On another note, I'm very uneasy about starting a Rotaract Club. The reason? IT'S SO EFFING HARD. I would really just like to be a member in a Rotaract Club and not take on a leadership position because it's my freshman year, and I don't want to overwhelm myself. I want to focus on my academics. Starting a club is some serious hard work. Yes I know I'm a past Lt.Governor, but I was in that position in an already established district....a very strong one at that. Well regardless of all that, I decided to take the plunge, and today I emailed the Rotary District 7450 Governor. So there's no turning back now. I'll just lay low for the first semester, corresponding with Rotary but not really getting the club started until my second semester when I'm more adjusted to college-life. I think that's a good plan.

I wonder how things will be when I come back in December. Will I be the same? Will my friends be the same? Will relationships be the same between everyone? Or will everything be completely different? Will college totally have changed us? This isn't something I've been contemplating deeply; it's just thoughts that have crossed my mind.

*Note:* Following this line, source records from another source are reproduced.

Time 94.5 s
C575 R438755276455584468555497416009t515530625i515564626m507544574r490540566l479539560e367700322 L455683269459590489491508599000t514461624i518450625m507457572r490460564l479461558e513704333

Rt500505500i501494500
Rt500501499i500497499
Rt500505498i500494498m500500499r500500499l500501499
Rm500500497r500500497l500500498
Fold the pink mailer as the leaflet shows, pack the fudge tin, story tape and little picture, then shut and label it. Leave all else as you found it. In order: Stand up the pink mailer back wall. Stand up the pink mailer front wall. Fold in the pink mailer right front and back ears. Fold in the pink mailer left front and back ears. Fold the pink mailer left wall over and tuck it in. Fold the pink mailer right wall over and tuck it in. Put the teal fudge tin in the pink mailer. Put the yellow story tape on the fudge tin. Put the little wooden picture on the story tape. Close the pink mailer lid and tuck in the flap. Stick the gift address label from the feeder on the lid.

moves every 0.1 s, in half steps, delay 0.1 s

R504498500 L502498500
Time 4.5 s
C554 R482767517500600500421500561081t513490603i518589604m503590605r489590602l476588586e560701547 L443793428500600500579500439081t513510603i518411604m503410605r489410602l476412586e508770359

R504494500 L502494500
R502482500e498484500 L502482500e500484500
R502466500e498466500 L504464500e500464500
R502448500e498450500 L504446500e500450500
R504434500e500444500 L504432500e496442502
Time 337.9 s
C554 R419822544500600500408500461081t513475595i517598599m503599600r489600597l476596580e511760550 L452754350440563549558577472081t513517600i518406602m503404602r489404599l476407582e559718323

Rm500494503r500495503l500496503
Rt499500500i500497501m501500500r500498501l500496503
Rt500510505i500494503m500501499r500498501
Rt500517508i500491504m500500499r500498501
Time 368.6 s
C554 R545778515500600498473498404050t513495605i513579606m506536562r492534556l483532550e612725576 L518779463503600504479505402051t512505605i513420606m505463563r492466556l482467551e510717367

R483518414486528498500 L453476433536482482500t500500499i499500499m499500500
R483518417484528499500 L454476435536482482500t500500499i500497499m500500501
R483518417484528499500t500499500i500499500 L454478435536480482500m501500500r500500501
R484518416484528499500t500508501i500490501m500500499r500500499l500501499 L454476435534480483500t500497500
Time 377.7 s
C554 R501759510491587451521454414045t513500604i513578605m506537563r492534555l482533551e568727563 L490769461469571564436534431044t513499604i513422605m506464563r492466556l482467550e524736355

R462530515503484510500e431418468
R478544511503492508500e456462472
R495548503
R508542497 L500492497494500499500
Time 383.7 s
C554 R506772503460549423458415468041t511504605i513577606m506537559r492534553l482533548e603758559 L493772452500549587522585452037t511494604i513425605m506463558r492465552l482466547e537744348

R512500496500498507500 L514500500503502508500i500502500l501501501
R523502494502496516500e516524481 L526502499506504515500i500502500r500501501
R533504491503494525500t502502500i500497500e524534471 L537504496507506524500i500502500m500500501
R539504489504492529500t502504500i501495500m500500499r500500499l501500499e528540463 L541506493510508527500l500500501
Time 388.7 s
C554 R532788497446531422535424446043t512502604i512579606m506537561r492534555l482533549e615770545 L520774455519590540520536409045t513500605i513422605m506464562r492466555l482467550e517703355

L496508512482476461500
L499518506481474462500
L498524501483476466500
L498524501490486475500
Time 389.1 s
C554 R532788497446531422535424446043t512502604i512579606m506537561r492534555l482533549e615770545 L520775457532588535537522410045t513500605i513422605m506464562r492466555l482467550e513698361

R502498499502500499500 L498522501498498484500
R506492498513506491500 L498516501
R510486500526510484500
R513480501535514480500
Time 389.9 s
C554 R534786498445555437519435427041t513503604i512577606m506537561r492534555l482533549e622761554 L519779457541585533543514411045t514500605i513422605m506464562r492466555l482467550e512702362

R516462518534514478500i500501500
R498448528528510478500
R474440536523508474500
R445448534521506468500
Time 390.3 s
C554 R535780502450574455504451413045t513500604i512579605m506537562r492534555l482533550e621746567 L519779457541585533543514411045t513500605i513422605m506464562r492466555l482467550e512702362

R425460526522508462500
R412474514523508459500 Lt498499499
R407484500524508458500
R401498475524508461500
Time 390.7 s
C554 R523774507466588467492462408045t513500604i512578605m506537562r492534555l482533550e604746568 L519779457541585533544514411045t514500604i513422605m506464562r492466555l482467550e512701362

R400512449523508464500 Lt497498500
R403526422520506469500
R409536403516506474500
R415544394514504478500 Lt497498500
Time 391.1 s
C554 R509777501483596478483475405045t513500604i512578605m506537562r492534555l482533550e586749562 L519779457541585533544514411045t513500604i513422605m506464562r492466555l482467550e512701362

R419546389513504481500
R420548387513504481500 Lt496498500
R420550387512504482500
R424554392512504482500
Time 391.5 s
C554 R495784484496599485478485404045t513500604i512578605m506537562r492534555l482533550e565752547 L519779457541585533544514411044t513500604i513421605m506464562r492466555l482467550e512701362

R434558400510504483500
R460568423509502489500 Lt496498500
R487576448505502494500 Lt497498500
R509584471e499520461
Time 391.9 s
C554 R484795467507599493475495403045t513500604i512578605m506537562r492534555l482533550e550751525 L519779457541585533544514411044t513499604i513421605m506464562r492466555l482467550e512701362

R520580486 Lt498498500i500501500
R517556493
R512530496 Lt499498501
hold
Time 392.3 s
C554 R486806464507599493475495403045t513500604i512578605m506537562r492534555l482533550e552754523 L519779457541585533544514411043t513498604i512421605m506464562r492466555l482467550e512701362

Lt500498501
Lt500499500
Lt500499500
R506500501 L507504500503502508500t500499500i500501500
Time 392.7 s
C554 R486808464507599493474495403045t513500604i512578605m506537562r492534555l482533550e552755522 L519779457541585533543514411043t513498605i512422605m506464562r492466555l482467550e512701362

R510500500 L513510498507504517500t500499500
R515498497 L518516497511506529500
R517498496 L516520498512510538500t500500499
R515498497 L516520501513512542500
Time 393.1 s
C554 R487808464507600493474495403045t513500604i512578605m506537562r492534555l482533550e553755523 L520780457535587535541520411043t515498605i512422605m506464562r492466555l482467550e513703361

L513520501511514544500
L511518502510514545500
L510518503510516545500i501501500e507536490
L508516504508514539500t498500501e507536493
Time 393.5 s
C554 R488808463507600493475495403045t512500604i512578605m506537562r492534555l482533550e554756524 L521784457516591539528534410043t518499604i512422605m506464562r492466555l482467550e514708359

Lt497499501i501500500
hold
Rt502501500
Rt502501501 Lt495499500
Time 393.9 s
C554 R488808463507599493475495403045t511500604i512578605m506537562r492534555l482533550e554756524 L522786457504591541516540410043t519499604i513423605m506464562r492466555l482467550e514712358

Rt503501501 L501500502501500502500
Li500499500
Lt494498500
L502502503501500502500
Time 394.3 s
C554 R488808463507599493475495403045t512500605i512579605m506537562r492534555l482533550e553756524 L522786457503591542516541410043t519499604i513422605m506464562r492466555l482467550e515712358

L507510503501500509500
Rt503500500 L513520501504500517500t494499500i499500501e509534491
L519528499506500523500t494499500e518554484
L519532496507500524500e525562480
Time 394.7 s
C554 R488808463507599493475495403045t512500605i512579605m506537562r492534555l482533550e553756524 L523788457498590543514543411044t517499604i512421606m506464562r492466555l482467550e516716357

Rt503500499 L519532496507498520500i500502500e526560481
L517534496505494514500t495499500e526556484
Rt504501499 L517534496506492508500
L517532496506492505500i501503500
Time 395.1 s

Hm...did anyone actually read through this entire blur of an entry? I didn't delve deeply into any topic because the entry was more for my benefit so that I could get out all the thoughts crammed inside my head. Apparently at 1am there's more stuff in my head than I thought. OMGOODNESS IT'S 1:23AM?! I think David's picking me up at 11am for lunch. I'm not sure. I should find out. I guess that means I should sleep soon. But I'm in a TLN chatroom, and we're talking about music. Good songs are being thrown out left and right, and memories are flooding my mind. And I'm also downloading songs like mad with each IM.

I feel like talking on the phone, but I don't know anyone up for that at this time. It's ok, TLN is sustaining me right now =D.

DC CD MIX IS A GOOD IDEA. I APPLAUD ERIC FOR THAT IDEA.

Why am I still blogging?

I'm listening to "Here's to the Night" by Eve 6. More good memories. I like memories that actually make me smile when I think about them.

The air quality is getting worse, and so my cough is getting worse also.

I'm supposed to be getting my sleep cycle back on track, and it was working for two days. I blew it tonight. Oh well.

Ok, I'm ending this entry before I get carried away and start talking about random stuff like Laura's twitching. HAHA. Goodnight all.